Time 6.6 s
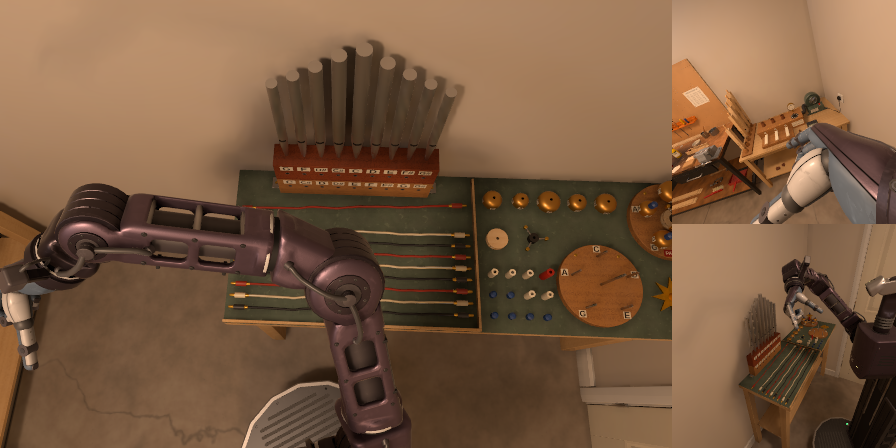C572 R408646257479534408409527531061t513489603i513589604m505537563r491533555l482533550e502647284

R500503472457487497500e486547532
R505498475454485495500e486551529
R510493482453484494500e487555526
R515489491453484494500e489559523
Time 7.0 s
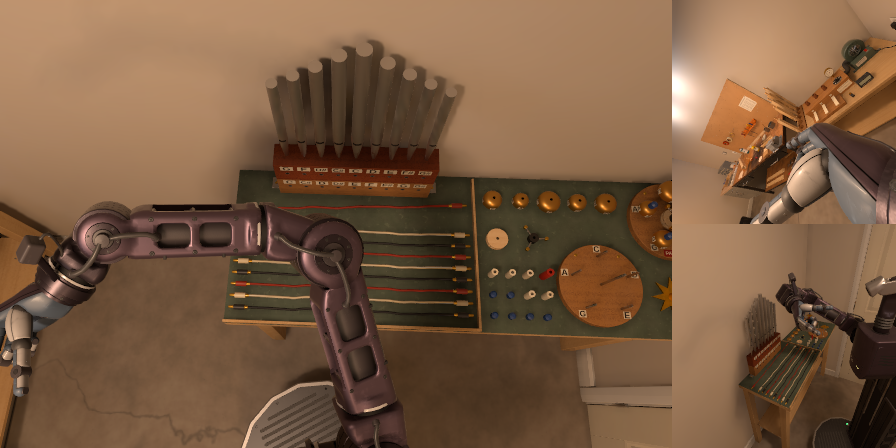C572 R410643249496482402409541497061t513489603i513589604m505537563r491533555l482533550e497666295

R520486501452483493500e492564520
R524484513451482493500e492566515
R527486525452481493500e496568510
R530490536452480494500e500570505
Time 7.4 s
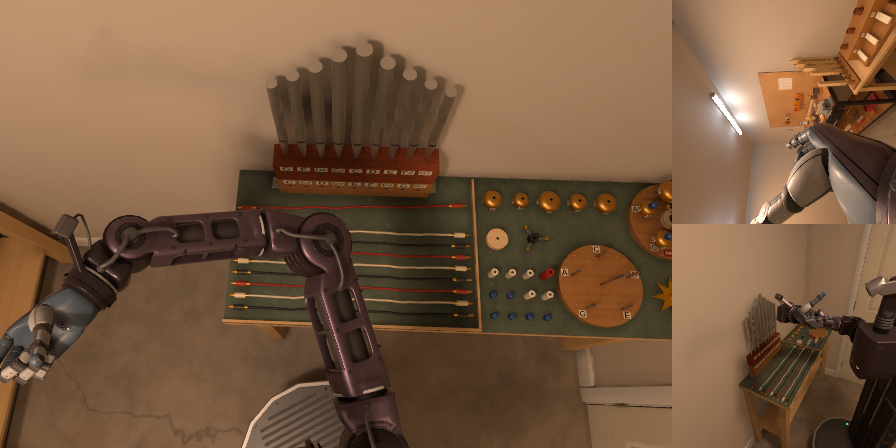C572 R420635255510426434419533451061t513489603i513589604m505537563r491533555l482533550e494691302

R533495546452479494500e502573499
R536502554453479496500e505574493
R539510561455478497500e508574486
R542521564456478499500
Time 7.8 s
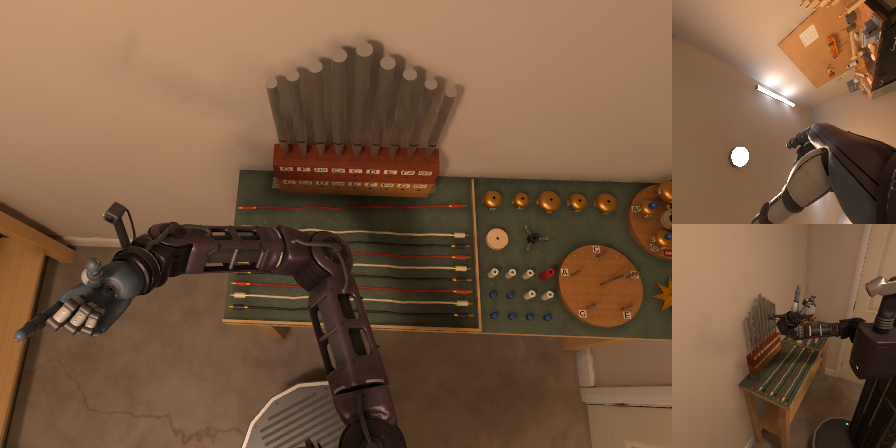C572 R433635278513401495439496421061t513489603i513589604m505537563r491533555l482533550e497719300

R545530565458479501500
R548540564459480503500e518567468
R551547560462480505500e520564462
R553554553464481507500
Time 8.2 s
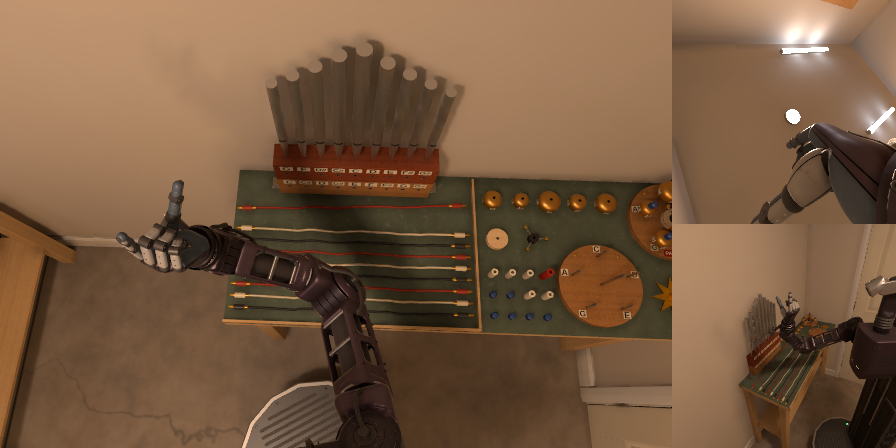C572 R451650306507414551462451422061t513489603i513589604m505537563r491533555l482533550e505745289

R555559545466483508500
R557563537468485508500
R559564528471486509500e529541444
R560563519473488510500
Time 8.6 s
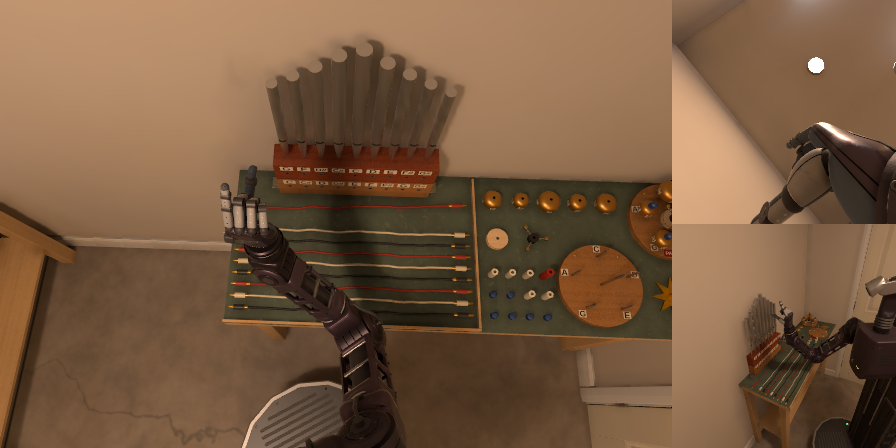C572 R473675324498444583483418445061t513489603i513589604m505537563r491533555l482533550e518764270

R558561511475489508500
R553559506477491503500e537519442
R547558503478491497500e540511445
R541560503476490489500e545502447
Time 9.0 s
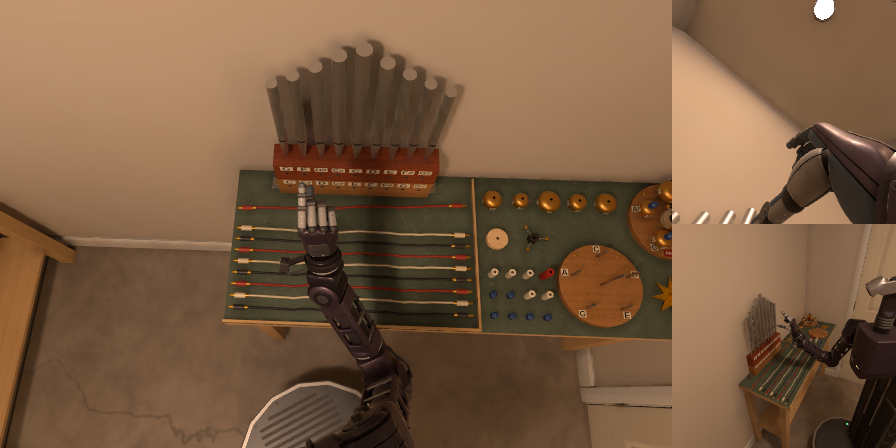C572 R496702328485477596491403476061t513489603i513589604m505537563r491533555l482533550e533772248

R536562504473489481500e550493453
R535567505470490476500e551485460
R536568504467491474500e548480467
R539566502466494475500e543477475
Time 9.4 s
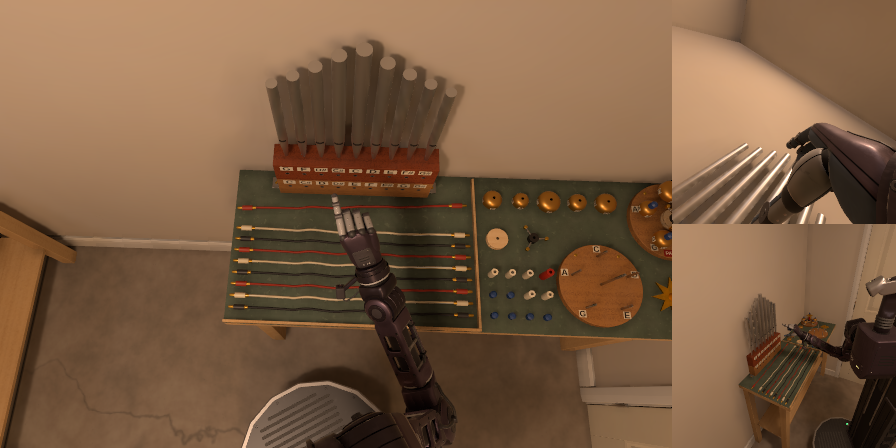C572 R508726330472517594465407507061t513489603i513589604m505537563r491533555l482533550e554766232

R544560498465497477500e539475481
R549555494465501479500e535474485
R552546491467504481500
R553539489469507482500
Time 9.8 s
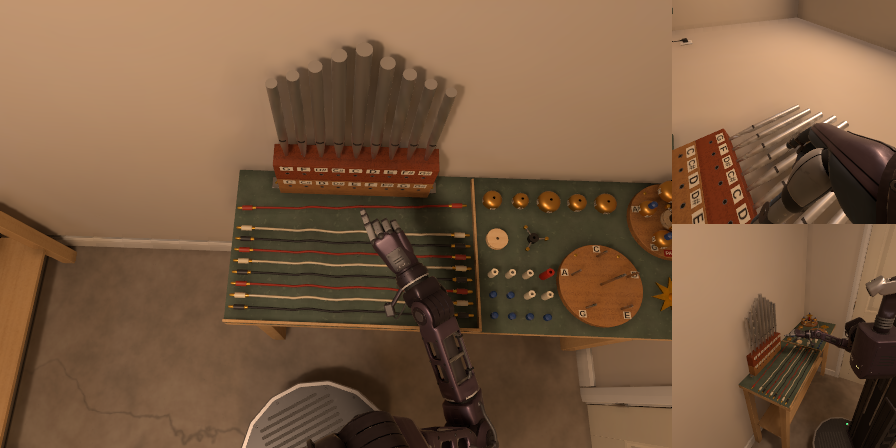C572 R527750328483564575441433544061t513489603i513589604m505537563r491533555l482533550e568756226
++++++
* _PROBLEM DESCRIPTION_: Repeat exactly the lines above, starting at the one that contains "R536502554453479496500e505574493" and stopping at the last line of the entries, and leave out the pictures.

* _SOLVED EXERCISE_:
R536502554453479496500e505574493
R539510561455478497500e508574486
R542521564456478499500
Time 7.8 s
C572 R433635278513401495439496421061t513489603i513589604m505537563r491533555l482533550e497719300

R545530565458479501500
R548540564459480503500e518567468
R551547560462480505500e520564462
R553554553464481507500
Time 8.2 s
C572 R451650306507414551462451422061t513489603i513589604m505537563r491533555l482533550e505745289

R555559545466483508500
R557563537468485508500
R559564528471486509500e529541444
R560563519473488510500
Time 8.6 s
C572 R473675324498444583483418445061t513489603i513589604m505537563r491533555l482533550e518764270

R558561511475489508500
R553559506477491503500e537519442
R547558503478491497500e540511445
R541560503476490489500e545502447
Time 9.0 s
C572 R496702328485477596491403476061t513489603i513589604m505537563r491533555l482533550e533772248

R536562504473489481500e550493453
R535567505470490476500e551485460
R536568504467491474500e548480467
R539566502466494475500e543477475
Time 9.4 s
C572 R508726330472517594465407507061t513489603i513589604m505537563r491533555l482533550e554766232

R544560498465497477500e539475481
R549555494465501479500e535474485
R552546491467504481500
R553539489469507482500
Time 9.8 s
C572 R527750328483564575441433544061t513489603i513589604m505537563r491533555l482533550e568756226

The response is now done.